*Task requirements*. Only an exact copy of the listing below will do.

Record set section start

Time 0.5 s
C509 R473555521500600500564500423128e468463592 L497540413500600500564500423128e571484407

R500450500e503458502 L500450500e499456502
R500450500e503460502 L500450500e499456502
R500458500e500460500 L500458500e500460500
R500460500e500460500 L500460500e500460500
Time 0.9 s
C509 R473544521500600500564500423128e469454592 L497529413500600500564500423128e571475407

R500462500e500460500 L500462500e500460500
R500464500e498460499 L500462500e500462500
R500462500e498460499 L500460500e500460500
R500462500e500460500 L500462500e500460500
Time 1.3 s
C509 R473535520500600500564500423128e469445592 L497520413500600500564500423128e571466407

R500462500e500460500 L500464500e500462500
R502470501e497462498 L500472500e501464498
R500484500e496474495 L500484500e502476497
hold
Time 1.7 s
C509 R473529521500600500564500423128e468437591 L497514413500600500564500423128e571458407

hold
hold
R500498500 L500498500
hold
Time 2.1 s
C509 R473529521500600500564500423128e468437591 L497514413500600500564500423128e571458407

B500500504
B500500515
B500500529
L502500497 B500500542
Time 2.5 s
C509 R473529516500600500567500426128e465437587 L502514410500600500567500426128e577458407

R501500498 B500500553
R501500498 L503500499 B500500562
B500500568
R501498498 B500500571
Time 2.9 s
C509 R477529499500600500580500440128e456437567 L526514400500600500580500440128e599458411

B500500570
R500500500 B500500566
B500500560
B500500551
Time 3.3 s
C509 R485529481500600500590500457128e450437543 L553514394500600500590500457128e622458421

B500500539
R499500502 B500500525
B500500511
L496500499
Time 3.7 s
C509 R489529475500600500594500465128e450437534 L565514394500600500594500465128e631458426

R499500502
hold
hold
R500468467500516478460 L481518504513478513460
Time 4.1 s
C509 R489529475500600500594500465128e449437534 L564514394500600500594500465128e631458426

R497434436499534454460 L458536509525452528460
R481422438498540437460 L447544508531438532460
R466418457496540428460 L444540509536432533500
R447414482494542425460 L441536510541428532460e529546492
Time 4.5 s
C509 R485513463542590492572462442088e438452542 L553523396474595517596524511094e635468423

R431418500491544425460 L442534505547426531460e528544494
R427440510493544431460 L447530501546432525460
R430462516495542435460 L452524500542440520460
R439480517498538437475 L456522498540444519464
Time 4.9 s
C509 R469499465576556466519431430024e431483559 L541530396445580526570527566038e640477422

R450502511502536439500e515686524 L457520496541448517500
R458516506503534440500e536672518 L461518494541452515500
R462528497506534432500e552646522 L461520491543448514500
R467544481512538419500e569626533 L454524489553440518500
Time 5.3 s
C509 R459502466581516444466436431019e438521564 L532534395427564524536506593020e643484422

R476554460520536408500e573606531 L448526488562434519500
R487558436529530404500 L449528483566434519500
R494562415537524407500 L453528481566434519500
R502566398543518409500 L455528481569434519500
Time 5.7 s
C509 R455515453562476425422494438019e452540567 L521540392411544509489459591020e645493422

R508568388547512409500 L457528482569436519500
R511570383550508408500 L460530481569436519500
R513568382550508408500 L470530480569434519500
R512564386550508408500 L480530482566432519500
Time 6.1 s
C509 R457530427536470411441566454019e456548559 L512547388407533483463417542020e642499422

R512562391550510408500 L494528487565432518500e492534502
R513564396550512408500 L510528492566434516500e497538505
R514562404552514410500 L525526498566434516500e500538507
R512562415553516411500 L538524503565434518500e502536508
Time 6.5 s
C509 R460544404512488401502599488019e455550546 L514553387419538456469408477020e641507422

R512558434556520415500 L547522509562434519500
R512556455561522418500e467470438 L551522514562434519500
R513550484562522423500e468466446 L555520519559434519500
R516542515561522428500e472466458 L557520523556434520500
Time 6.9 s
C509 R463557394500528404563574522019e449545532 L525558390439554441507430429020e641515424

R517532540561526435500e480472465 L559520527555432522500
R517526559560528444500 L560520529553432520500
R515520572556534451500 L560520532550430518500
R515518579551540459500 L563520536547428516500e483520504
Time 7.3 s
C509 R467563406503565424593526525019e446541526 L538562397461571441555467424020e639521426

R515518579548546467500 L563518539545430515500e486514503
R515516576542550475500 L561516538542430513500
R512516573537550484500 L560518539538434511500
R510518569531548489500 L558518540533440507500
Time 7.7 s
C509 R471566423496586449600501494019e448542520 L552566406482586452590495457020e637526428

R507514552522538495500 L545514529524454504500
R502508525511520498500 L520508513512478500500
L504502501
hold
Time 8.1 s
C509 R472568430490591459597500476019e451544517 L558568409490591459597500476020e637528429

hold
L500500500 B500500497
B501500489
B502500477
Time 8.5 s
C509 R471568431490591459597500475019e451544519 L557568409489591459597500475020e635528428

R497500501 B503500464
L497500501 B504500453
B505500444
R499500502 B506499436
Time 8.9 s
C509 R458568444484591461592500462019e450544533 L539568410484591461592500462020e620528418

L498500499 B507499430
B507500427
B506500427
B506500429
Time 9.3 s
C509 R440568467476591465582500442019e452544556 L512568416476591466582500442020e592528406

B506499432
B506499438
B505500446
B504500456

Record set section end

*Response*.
Time 0.5 s
C509 R473555521500600500564500423128e468463592 L497540413500600500564500423128e571484407

R500450500e503458502 L500450500e499456502
R500450500e503460502 L500450500e499456502
R500458500e500460500 L500458500e500460500
R500460500e500460500 L500460500e500460500
Time 0.9 s
C509 R473544521500600500564500423128e469454592 L497529413500600500564500423128e571475407

R500462500e500460500 L500462500e500460500
R500464500e498460499 L500462500e500462500
R500462500e498460499 L500460500e500460500
R500462500e500460500 L500462500e500460500
Time 1.3 s
C509 R473535520500600500564500423128e469445592 L497520413500600500564500423128e571466407

R500462500e500460500 L500464500e500462500
R502470501e497462498 L500472500e501464498
R500484500e496474495 L500484500e502476497
hold
Time 1.7 s
C509 R473529521500600500564500423128e468437591 L497514413500600500564500423128e571458407

hold
hold
R500498500 L500498500
hold
Time 2.1 s
C509 R473529521500600500564500423128e468437591 L497514413500600500564500423128e571458407

B500500504
B500500515
B500500529
L502500497 B500500542
Time 2.5 s
C509 R473529516500600500567500426128e465437587 L502514410500600500567500426128e577458407

R501500498 B500500553
R501500498 L503500499 B500500562
B500500568
R501498498 B500500571
Time 2.9 s
C509 R477529499500600500580500440128e456437567 L526514400500600500580500440128e599458411

B500500570
R500500500 B500500566
B500500560
B500500551
Time 3.3 s
C509 R485529481500600500590500457128e450437543 L553514394500600500590500457128e622458421

B500500539
R499500502 B500500525
B500500511
L496500499
Time 3.7 s
C509 R489529475500600500594500465128e450437534 L565514394500600500594500465128e631458426

R499500502
hold
hold
R500468467500516478460 L481518504513478513460
Time 4.1 s
C509 R489529475500600500594500465128e449437534 L564514394500600500594500465128e631458426

R497434436499534454460 L458536509525452528460
R481422438498540437460 L447544508531438532460
R466418457496540428460 L444540509536432533500
R447414482494542425460 L441536510541428532460e529546492
Time 4.5 s
C509 R485513463542590492572462442088e438452542 L553523396474595517596524511094e635468423

R431418500491544425460 L442534505547426531460e528544494
R427440510493544431460 L447530501546432525460
R430462516495542435460 L452524500542440520460
R439480517498538437475 L456522498540444519464
Time 4.9 s
C509 R469499465576556466519431430024e431483559 L541530396445580526570527566038e640477422

R450502511502536439500e515686524 L457520496541448517500
R458516506503534440500e536672518 L461518494541452515500
R462528497506534432500e552646522 L461520491543448514500
R467544481512538419500e569626533 L454524489553440518500
Time 5.3 s
C509 R459502466581516444466436431019e438521564 L532534395427564524536506593020e643484422

R476554460520536408500e573606531 L448526488562434519500
R487558436529530404500 L449528483566434519500
R494562415537524407500 L453528481566434519500
R502566398543518409500 L455528481569434519500
Time 5.7 s
C509 R455515453562476425422494438019e452540567 L521540392411544509489459591020e645493422

R508568388547512409500 L457528482569436519500
R511570383550508408500 L460530481569436519500
R513568382550508408500 L470530480569434519500
R512564386550508408500 L480530482566432519500
Time 6.1 s
C509 R457530427536470411441566454019e456548559 L512547388407533483463417542020e642499422

R512562391550510408500 L494528487565432518500e492534502
R513564396550512408500 L510528492566434516500e497538505
R514562404552514410500 L525526498566434516500e500538507
R512562415553516411500 L538524503565434518500e502536508
Time 6.5 s
C509 R460544404512488401502599488019e455550546 L514553387419538456469408477020e641507422

R512558434556520415500 L547522509562434519500
R512556455561522418500e467470438 L551522514562434519500
R513550484562522423500e468466446 L555520519559434519500
R516542515561522428500e472466458 L557520523556434520500
Time 6.9 s
C509 R463557394500528404563574522019e449545532 L525558390439554441507430429020e641515424

R517532540561526435500e480472465 L559520527555432522500
R517526559560528444500 L560520529553432520500
R515520572556534451500 L560520532550430518500
R515518579551540459500 L563520536547428516500e483520504
Time 7.3 s
C509 R467563406503565424593526525019e446541526 L538562397461571441555467424020e639521426

R515518579548546467500 L563518539545430515500e486514503
R515516576542550475500 L561516538542430513500
R512516573537550484500 L560518539538434511500
R510518569531548489500 L558518540533440507500
Time 7.7 s
C509 R471566423496586449600501494019e448542520 L552566406482586452590495457020e637526428

R507514552522538495500 L545514529524454504500
R502508525511520498500 L520508513512478500500
L504502501
hold
Time 8.1 s
C509 R472568430490591459597500476019e451544517 L558568409490591459597500476020e637528429

hold
L500500500 B500500497
B501500489
B502500477
Time 8.5 s
C509 R471568431490591459597500475019e451544519 L557568409489591459597500475020e635528428

R497500501 B503500464
L497500501 B504500453
B505500444
R499500502 B506499436
Time 8.9 s
C509 R458568444484591461592500462019e450544533 L539568410484591461592500462020e620528418

L498500499 B507499430
B507500427
B506500427
B506500429
Time 9.3 s
C509 R440568467476591465582500442019e452544556 L512568416476591466582500442020e592528406

B506499432
B506499438
B505500446
B504500456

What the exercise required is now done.